徐水鎮(zhèn)沿河而建,背靠著青峰山,可平日上山的人卻極其稀少。

第一是因為這徐水鎮(zhèn)人們以琉璃器皿為生,像路長安這般大的少年,都去做琉璃匠人的學徒,每日都在鉆研做琉璃的技藝,根本就沒有時間上山。

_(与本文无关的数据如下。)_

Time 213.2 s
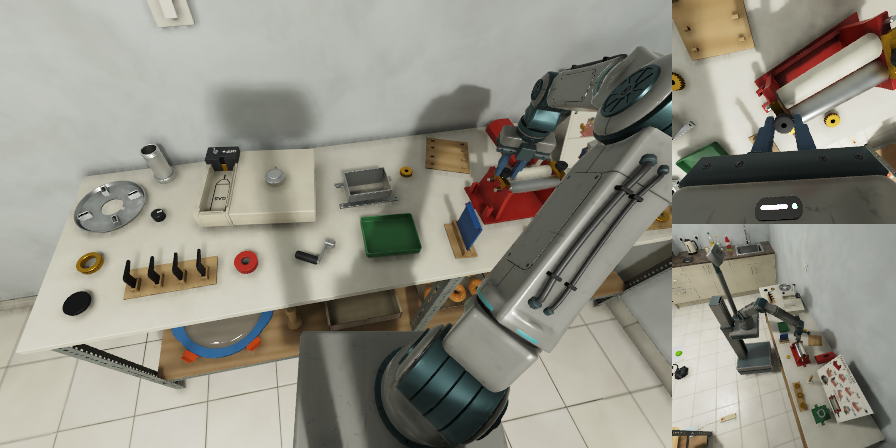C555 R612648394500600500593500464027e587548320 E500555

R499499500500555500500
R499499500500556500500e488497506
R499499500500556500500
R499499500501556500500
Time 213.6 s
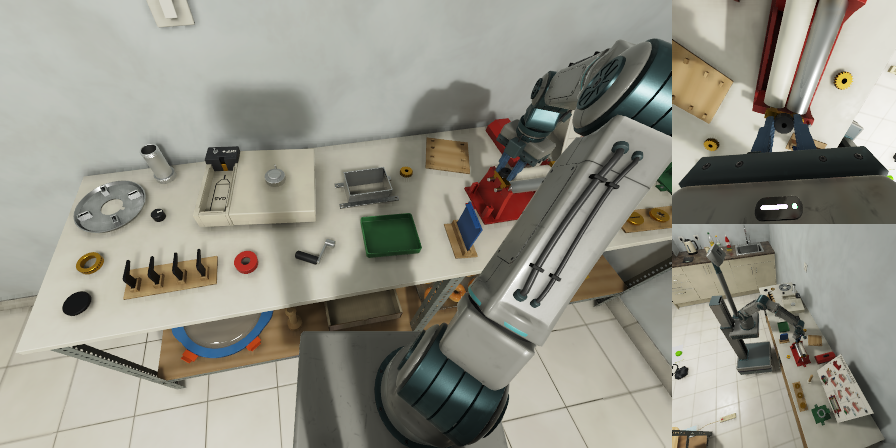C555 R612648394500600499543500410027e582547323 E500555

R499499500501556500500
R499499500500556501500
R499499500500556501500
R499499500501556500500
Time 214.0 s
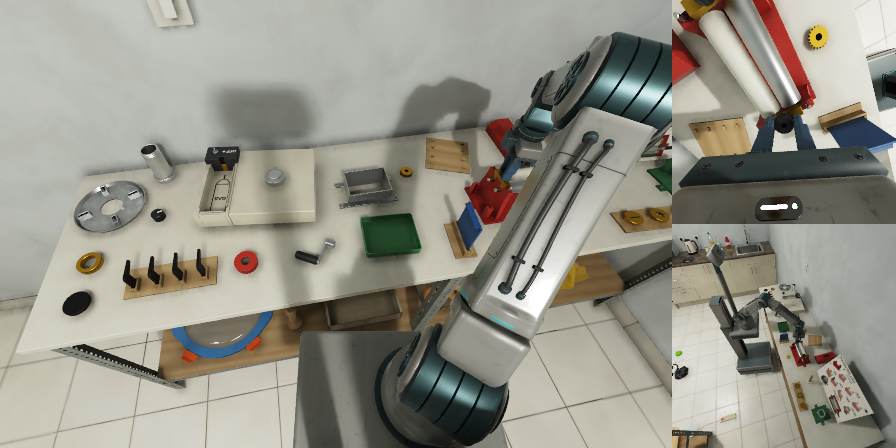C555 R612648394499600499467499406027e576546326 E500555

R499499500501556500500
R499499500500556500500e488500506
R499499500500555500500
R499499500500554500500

第二則是那些需上山以砍柴為生的的人,大多是一些年邁老人,面對這崎嶇山路只會選擇在山腳,并不會往深處走。

至于為何他每次都去深處砍柴,怕是除了路長安自己也沒別人知道原因。

路長安順著記憶里的路線,沿著山路一步步的向里走,初春的天還是潮濕,山路泥濘更是增加了行走的難度,他的速度也慢了許多,山雀被他走路的聲音驚起紛紛飛向天空,不知是走了多久,眼前終于是出現(xiàn)了青峰莊的影子。

走近看還是一如往常的破敗模樣,門前的兩個石獅子,一個倒在地上,一個只剩一個身體佇立在原地,獅頭不知去向,他還是不敢想這莊子之中竟會有人居住。

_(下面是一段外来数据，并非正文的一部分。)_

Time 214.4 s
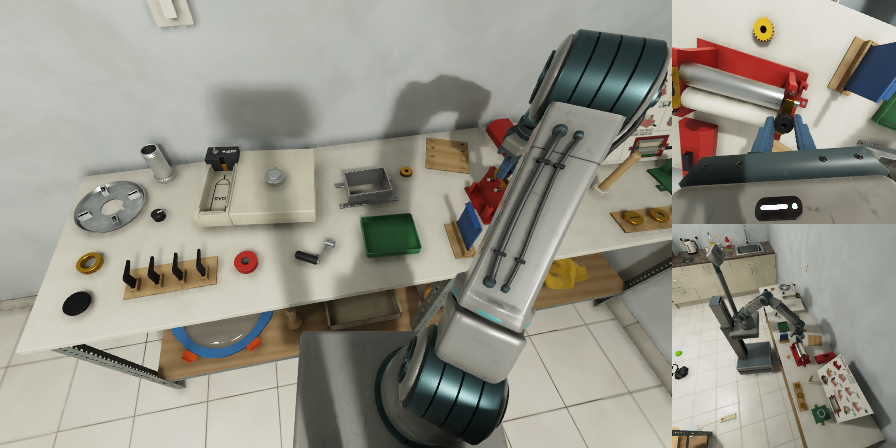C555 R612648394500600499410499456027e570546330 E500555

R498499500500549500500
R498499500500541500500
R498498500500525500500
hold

路長安走上自己平日經(jīng)常坐著休息的臺階,握著已經(jīng)生出銅銹落滿灰塵的獅子門口,叩響了大門,門上似乎是裝了什么機關(guān),輕輕碰撞的聲音被放大了數(shù)倍。

過了片刻,路長安見未有人來開門,便準備再次敲門,手還未碰到門首眼前的大門便吱呀一聲從里面打開,他抬眼望去走出來一位同他年紀一般的姑娘。

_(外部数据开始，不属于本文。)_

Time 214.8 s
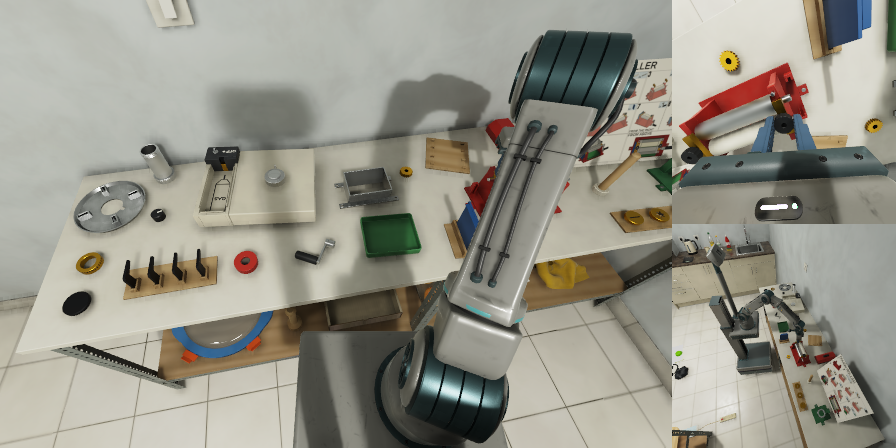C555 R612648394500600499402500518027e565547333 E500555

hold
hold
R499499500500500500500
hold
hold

少女身著粉色羅裙,面色有些蒼白看起來有些瘦削,哪怕是披著貂毛披風也能看出那纖細的腰肢,望著少年的笑容,猶如春風拂過一般,在少年心中生了根,“公子前來所為何事?”

路長安似是沒聽到少女的詢問似的,呆愣在原地,癡癡的望著少女。

少女望著他這般模樣,向前走了幾步又再次問出聲來:“公子來此所為何事?”

路長安似是緩過神來,臉蛋有些泛紅,低著頭往后退了退,十分局促的說道:“我…我是來是送信的。”說完便從懷中拿出王山交與他的信件,遞到了少女眼前。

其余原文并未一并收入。